À l’ombre de la forêt atlantique du Paraná, loin des terres historiques de Bahia, une poignée de pionniers parie sur un cacao de haute précision. En misant sur l’agroforesterie et les microclimats frais, ces producteurs transforment une culture tropicale en un produit de luxe destiné au marché mondial du chocolat fin.

Au Brésil, le cacao a longtemps eu un visage immuable : celui des plantations solaires de l’État de Bahia ou des vastes étendues de l’Amazonie, qui concentrent à elles seules 90 % de la production nationale. Mais une rupture géographique est en train de s’opérer. À plus de 1 500 kilomètres au sud, sur le littoral de l’État du Paraná, une nouvelle frontière cacaoyère émerge là où personne ne l’attendait.

Dans la commune de Morretes et le long de la vallée de Ribeira, l’enjeu n’est pas de rivaliser sur les volumes, mais de redéfinir la valeur. Ici, le climat plus frais, souvent perçu comme un obstacle, devient un allié agronomique. Selon les experts locaux, cette maturité plus lente, dictée par les latitudes méridionales, confère aux fèves des profils aromatiques complexes, marqués par des notes florales et fruitées, indispensables à la fabrication des chocolats dits « de spécialité ».

L’agroforesterie comme bouclier et levier de croissance

Pour réussir ce pari sous des cieux moins cléments que ceux du Nordeste, les agriculteurs paranaenses ont dû réinventer leur modèle de production. La réponse tient en deux mots : agroforesterie régénérative. Plutôt que de déboiser, le cacao est implanté directement sous la canopée de la Mata Atlântica, la forêt atlantique native.

À la Station Marumby, Luiz Paulo Gnatta conduit ainsi cinq hectares où le cacaoyer cohabite harmonieusement avec des bananiers et des avocatiers.

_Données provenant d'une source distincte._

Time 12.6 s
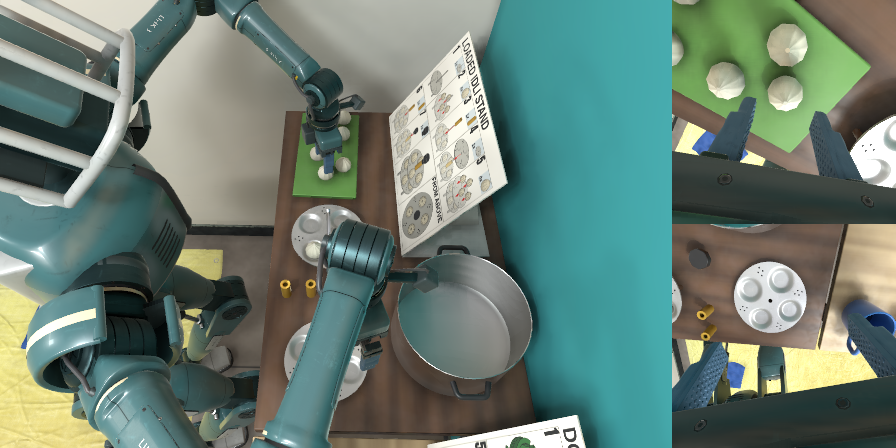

Ce couvert forestier ne se contente pas de préserver la biodiversité ; il agit comme un régulateur thermique vital, protégeant les arbres des vents froids et stabilisant l’humidité. « Le cacao tolère très bien cet ombrage, ce qui rend le système extrêmement résilient », explique le producteur, qui voit dans ce modèle un double bénéfice : un revenu immédiat grâce aux fruits et une valorisation à long terme de sa production de fèves.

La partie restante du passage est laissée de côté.